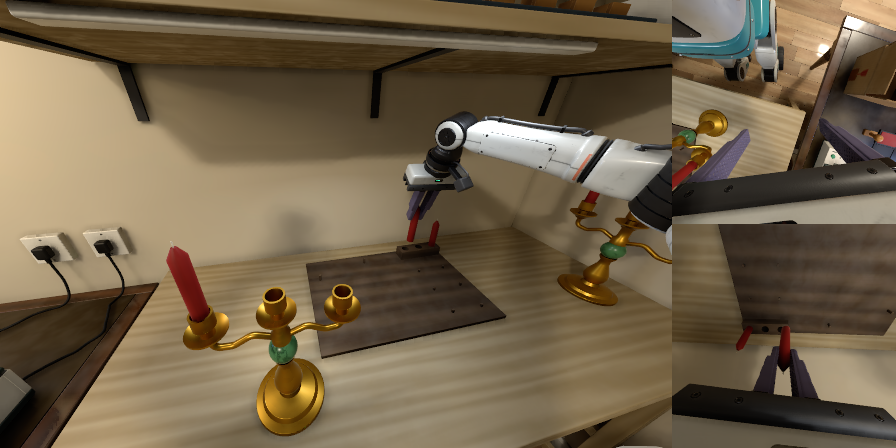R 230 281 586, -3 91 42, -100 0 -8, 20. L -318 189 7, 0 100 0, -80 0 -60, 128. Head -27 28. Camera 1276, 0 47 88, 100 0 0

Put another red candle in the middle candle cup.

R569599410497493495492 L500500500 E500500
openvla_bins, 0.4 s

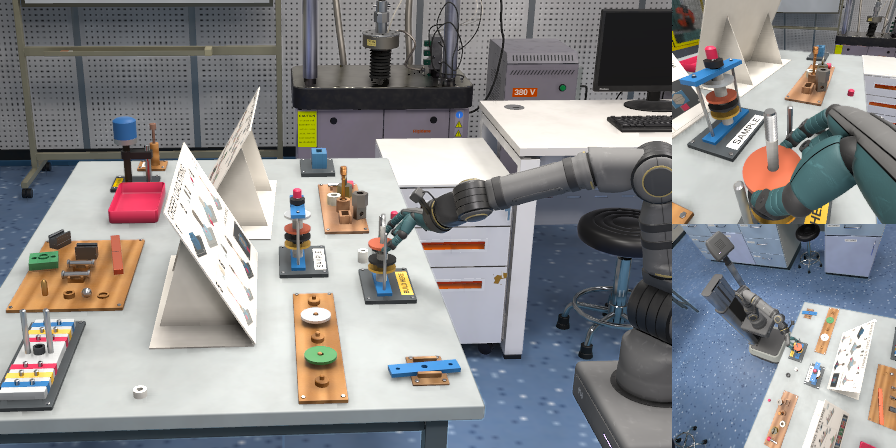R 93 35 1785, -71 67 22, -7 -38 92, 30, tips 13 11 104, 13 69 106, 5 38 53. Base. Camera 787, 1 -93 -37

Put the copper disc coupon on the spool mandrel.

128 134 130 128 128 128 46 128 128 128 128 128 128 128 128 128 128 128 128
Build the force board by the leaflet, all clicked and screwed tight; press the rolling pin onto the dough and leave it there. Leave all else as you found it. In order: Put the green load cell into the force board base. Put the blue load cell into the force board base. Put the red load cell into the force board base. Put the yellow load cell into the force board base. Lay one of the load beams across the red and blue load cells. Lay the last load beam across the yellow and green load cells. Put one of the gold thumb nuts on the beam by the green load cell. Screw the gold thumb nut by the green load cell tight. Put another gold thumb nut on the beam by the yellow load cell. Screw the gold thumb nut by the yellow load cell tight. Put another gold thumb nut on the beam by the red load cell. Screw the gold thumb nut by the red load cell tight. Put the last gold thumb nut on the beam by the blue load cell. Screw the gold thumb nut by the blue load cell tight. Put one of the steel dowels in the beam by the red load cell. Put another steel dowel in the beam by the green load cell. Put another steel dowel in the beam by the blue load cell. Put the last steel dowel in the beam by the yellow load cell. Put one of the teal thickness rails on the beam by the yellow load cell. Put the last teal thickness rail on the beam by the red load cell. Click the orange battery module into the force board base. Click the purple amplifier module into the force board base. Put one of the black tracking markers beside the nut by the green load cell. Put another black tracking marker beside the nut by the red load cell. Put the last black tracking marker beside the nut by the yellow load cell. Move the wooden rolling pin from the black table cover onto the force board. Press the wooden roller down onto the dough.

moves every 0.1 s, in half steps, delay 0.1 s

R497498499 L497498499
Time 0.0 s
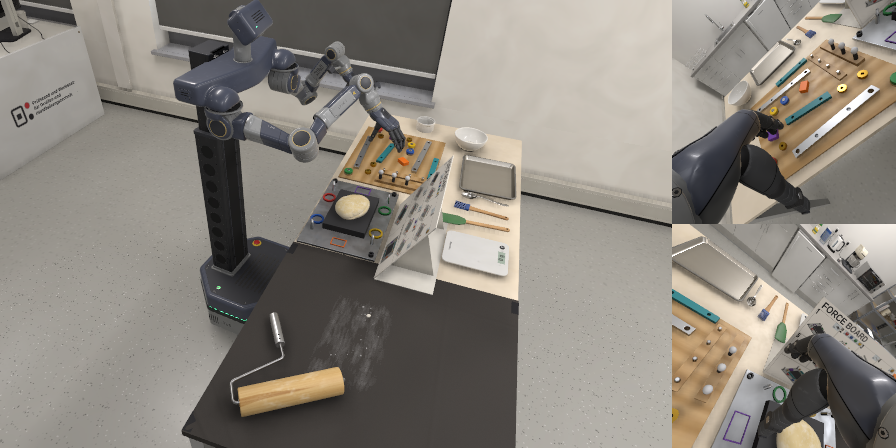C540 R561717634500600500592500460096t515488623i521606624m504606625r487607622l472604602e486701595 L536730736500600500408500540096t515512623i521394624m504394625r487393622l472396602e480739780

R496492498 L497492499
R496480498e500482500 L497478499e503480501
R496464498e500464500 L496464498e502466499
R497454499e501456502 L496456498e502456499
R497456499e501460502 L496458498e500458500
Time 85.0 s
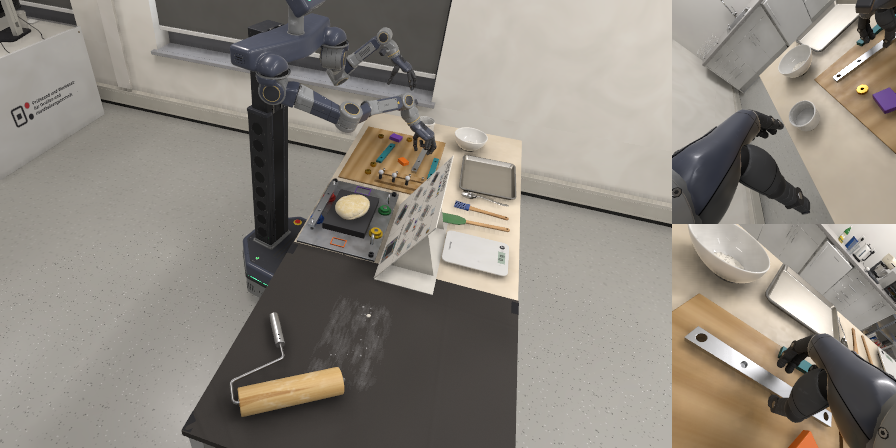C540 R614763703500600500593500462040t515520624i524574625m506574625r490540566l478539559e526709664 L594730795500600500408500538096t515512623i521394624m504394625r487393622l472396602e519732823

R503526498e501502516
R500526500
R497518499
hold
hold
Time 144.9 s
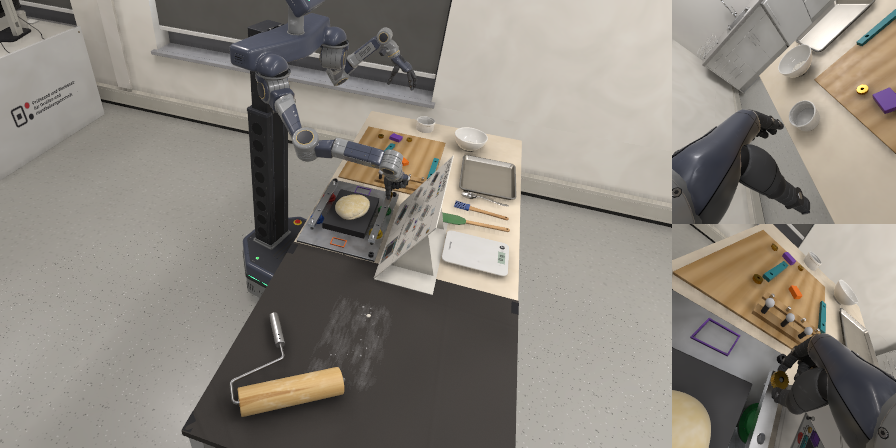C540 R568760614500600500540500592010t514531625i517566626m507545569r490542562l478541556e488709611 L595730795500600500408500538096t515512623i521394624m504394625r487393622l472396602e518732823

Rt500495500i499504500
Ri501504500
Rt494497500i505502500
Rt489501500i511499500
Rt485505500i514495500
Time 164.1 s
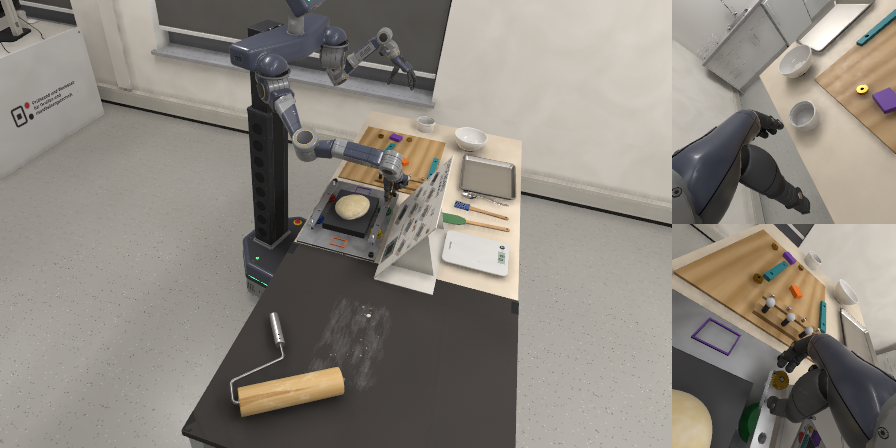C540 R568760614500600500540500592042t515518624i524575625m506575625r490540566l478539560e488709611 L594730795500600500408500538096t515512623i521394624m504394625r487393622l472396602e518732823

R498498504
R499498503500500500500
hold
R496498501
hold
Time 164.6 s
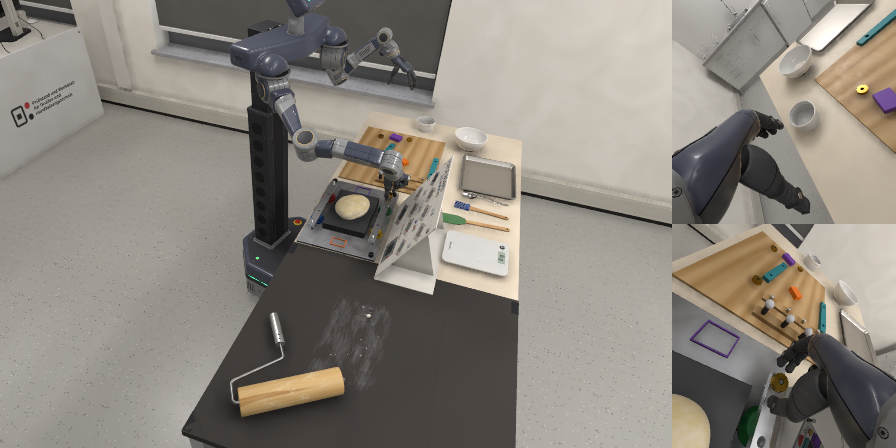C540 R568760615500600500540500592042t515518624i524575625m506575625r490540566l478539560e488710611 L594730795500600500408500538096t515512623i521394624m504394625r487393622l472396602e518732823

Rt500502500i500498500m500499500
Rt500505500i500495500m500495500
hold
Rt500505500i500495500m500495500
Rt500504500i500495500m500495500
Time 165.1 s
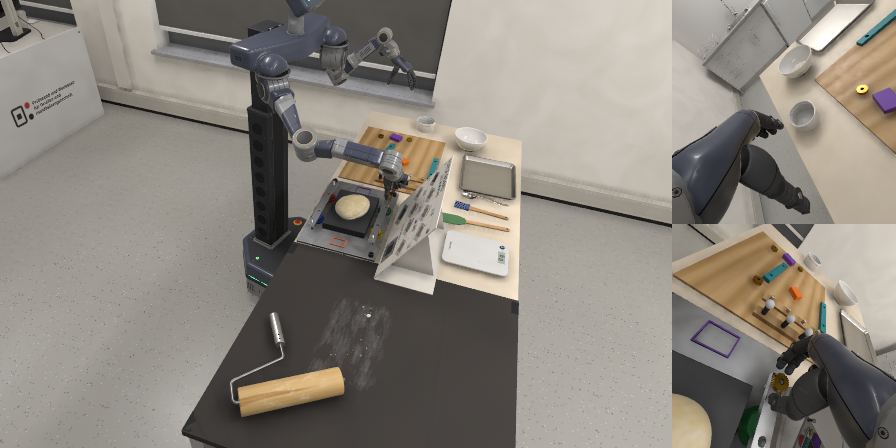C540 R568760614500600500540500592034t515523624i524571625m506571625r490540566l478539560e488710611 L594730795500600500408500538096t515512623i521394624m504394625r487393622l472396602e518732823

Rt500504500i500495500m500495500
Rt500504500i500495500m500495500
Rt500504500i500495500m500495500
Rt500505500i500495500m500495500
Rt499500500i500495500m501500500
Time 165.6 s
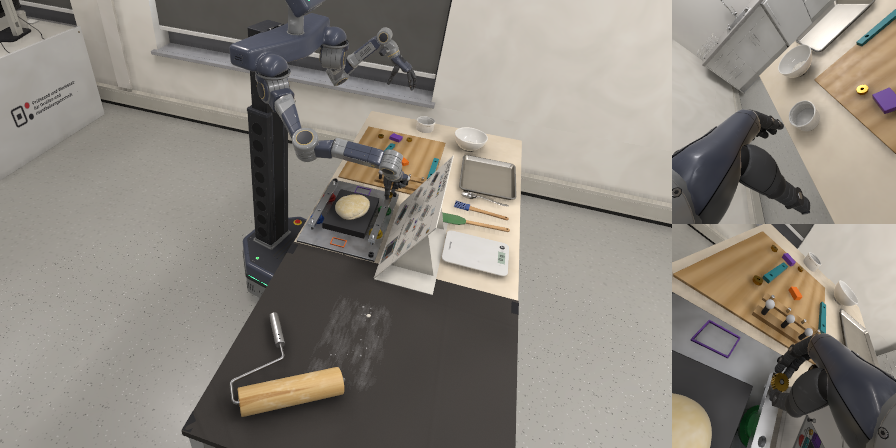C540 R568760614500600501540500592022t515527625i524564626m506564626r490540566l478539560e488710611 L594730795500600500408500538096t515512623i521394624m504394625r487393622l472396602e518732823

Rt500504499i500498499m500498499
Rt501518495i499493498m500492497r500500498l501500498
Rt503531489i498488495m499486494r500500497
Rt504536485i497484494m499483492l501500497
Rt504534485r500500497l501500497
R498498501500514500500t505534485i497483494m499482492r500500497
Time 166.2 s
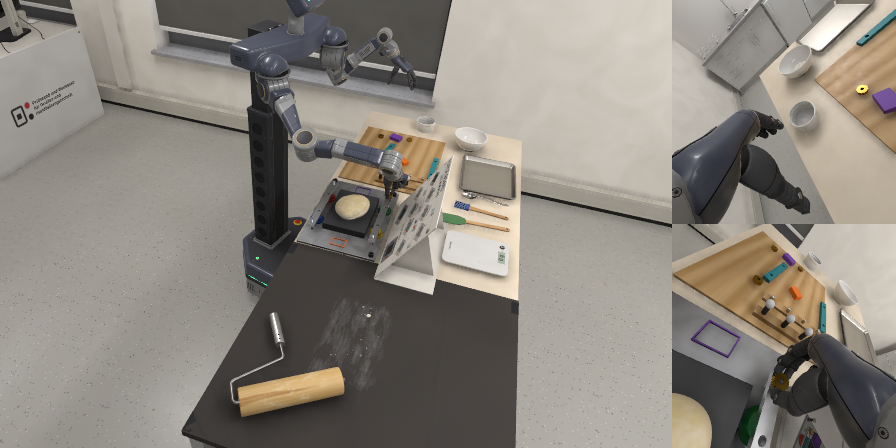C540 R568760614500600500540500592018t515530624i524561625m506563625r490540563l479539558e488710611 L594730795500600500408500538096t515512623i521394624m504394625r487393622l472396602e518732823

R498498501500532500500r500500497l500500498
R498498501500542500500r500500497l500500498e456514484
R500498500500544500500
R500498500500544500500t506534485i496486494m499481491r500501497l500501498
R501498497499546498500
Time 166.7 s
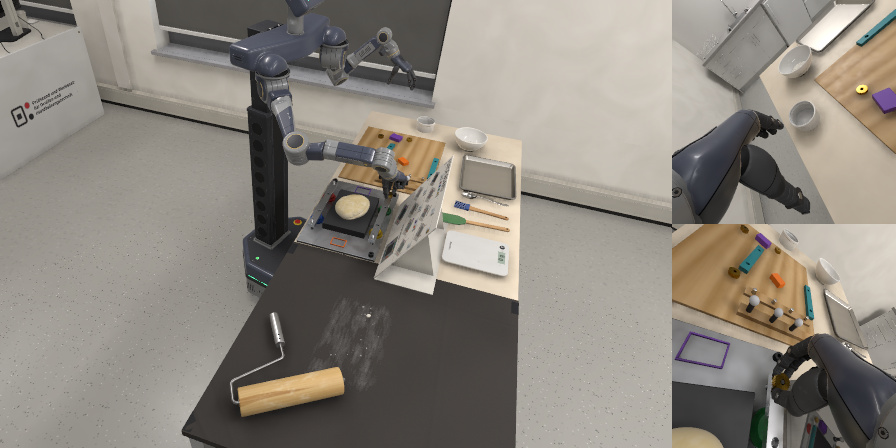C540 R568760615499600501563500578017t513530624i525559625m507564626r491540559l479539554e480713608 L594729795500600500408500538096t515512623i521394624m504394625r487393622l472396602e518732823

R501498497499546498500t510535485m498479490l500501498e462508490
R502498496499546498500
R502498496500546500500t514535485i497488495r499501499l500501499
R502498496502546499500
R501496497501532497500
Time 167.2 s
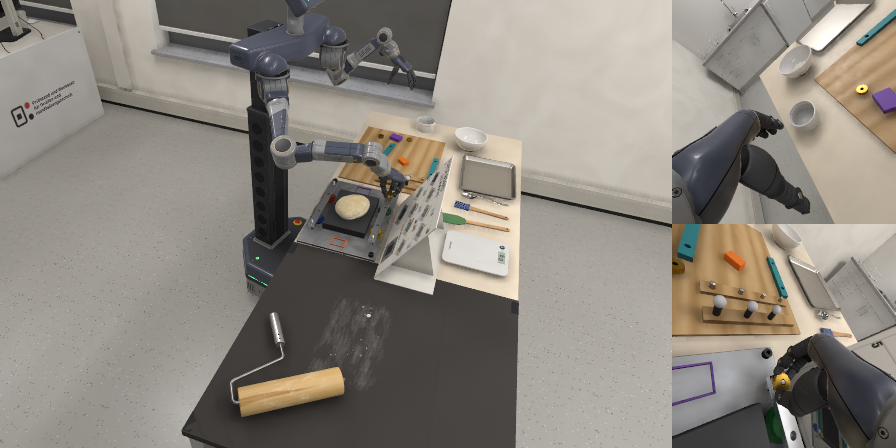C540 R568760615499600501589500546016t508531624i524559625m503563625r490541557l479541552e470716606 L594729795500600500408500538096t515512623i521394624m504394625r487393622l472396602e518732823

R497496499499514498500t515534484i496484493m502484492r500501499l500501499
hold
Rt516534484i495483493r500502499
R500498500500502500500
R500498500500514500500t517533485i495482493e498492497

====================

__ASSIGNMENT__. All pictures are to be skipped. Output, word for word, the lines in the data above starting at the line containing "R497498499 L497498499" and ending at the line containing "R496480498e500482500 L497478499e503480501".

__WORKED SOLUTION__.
R497498499 L497498499
Time 0.0 s
C540 R561717634500600500592500460096t515488623i521606624m504606625r487607622l472604602e486701595 L536730736500600500408500540096t515512623i521394624m504394625r487393622l472396602e480739780

R496492498 L497492499
R496480498e500482500 L497478499e503480501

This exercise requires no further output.